Con brochazo ensombrecido, pero buscando el ángulo de la esperanza, una fotografía del Ateneo le recuerda que allí, en diciembre de 1957 hizo su primera exposición individual. Después vinieron otras, el inicio del desarrollo de su capacidad escultórica y, con 29 años, su primera muestra en Norteamérica y el elogio de la crítica. Vivir plantando el caballete ya fue un poco menos complicado: “Lo que más me gusta de España es España, me parece un país privilegiado, aunque los españoles seamos, a veces, unos pesados, unos petardos, somos muy guerreros, muy 'enredantes' y estamos siempre metidos en unos líos que no sé si sirven para vivir. Y es porque estamos en un país que da mucho”.

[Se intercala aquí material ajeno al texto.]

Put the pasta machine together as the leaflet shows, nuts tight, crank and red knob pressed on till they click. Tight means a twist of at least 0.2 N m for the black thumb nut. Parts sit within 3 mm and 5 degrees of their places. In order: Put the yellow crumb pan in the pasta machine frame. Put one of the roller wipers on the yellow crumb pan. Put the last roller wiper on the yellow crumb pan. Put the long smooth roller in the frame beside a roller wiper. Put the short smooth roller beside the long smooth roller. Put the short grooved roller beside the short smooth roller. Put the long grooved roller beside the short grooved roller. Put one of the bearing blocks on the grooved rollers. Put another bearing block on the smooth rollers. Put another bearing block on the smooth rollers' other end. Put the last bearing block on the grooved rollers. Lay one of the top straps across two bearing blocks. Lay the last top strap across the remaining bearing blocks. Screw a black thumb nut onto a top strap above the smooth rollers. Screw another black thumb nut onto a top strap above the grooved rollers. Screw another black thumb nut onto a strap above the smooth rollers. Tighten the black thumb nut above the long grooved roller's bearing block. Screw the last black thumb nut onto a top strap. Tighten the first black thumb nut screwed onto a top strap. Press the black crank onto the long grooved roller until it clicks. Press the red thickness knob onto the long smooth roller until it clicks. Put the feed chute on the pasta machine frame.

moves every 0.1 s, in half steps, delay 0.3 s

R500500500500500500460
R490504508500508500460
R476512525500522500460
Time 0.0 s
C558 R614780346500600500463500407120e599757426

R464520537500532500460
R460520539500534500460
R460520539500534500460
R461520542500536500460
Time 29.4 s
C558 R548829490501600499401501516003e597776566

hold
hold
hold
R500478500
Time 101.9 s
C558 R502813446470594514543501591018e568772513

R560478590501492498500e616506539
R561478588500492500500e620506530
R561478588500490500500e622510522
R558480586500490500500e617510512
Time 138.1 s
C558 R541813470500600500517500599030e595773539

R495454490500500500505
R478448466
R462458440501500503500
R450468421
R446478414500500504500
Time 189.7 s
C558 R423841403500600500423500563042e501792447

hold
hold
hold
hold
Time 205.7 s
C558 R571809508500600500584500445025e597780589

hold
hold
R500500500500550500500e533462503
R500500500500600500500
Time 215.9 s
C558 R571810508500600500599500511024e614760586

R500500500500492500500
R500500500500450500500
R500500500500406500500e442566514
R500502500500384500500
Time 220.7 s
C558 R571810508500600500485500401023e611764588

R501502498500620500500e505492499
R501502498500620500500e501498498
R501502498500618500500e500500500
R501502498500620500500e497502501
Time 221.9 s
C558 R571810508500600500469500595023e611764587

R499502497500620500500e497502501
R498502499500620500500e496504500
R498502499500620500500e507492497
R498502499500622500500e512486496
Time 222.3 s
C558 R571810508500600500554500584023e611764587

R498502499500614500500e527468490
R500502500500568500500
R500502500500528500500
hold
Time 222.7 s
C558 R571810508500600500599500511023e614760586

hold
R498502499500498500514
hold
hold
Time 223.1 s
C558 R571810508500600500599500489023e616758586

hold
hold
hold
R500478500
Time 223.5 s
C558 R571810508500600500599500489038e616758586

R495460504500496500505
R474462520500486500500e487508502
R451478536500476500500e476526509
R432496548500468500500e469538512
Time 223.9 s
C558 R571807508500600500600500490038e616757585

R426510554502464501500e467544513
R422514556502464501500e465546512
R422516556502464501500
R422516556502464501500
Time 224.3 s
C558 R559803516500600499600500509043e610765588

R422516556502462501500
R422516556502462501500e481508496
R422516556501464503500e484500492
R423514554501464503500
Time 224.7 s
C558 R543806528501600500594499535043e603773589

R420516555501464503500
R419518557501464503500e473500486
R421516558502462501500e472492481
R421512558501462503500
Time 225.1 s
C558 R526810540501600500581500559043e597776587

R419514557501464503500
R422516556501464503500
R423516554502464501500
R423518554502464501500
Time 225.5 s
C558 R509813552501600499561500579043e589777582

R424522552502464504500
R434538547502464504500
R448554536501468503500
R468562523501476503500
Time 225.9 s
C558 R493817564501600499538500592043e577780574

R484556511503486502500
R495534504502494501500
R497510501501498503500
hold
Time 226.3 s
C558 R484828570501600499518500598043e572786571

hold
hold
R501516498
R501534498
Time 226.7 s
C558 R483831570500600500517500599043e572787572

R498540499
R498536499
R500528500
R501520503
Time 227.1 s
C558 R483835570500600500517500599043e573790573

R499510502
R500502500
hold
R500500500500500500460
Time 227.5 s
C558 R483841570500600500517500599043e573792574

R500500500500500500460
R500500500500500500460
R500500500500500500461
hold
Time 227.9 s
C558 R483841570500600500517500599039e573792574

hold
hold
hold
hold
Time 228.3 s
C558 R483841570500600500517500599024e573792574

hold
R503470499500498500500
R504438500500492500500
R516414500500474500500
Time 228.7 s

Su sencillez también lo entrega todo. Con la mirada limpia de sus ojos claros, un pincel en la mesa acechando a sus manos y combatiendo la soledad de su trabajo con generosa e inolvidable conversación, Antonio López despide su Playlist. A sus ochenta y cinco años se ata de nuevo el mandil para continuar perpetuando membrillos en escayola, haciendo inmarchitables las flores y acariciando el lienzo con una sabiduría y arte magistral que conmueve: “Mi deseo para los días de hoy es que no cojamos ninguno el coronavirus. Y mirando un poco más lejos, poder seguir trabajando bien: me gustaría ser mejor y saber más”.